Zahlen, Formeln, Formen: Viele Studenten fühlen sich von Mathe überfordert

Frust hoch drei: Obwohl sie sehr gute Job-Aussichten hätten, brechen acht von zehn Studenten das Mathe-Studium ab. Günter Törner, seit mehr als 30 Jahren Professor, spricht über Kollegen, die knallhart aussieben, und erklärt, warum Frauen besondere Unterstützung verdienen.

SPIEGEL ONLINE: Herr Törner, rund 57.000 junge Menschen studieren Mathematik in Deutschland.

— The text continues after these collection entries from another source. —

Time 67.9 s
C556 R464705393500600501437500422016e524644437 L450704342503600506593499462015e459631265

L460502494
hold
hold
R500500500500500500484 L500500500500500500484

Sie zeigen in einer Studie, dass vier von fünf im Laufe ihres Studiums hinschmeißen. Was ist da los?

Törner: Die Untersuchung von mir und Miriam Dieter zeigt, dass die meisten im ersten Studienjahr abbrechen beziehungsweise das Fach wechseln. Frauen werfen das Handtuch häufiger und schneller als Männer, das mag allerdings auch an der weiblichen Entscheidungsfreudigkeit liegen. Insgesamt schließen jedenfalls nur 20 Prozent das Mathematik-Studium tatsächlich ab.

SPIEGEL ONLINE: Mathematiker haben sehr gute Aussichten auf dem Arbeitsmarkt, Absolventen werden dringend gesucht. Warum brechen so viele ab?

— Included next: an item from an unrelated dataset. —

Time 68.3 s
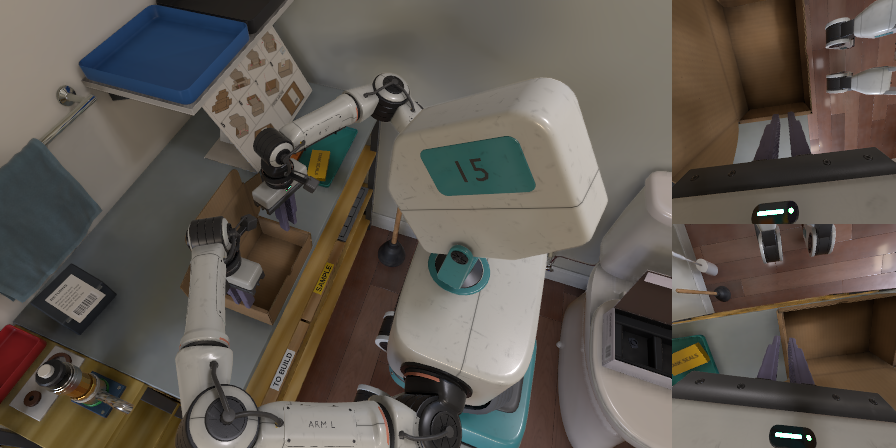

Törner: Viele haben Leistungsprobleme. Das hat auch Auswirkungen auf andere Fächer, denn Mathematik ist in Ingenieurswissenschaften und in der Betriebswirtschaft ein Indikatorfach, also ein Härtetest. Wer Mathe überlebt, packt auch die anderen Fächer.

SPIEGEL ONLINE: An den Universitäten wird geklagt: Das Niveau an den Schulen sinke, der Stoff werde nur noch lückenhaft vermittelt, die Verkürzung der Gymnasialzeit fordere ihren Tribut. Was fehlt den Studienanfängern?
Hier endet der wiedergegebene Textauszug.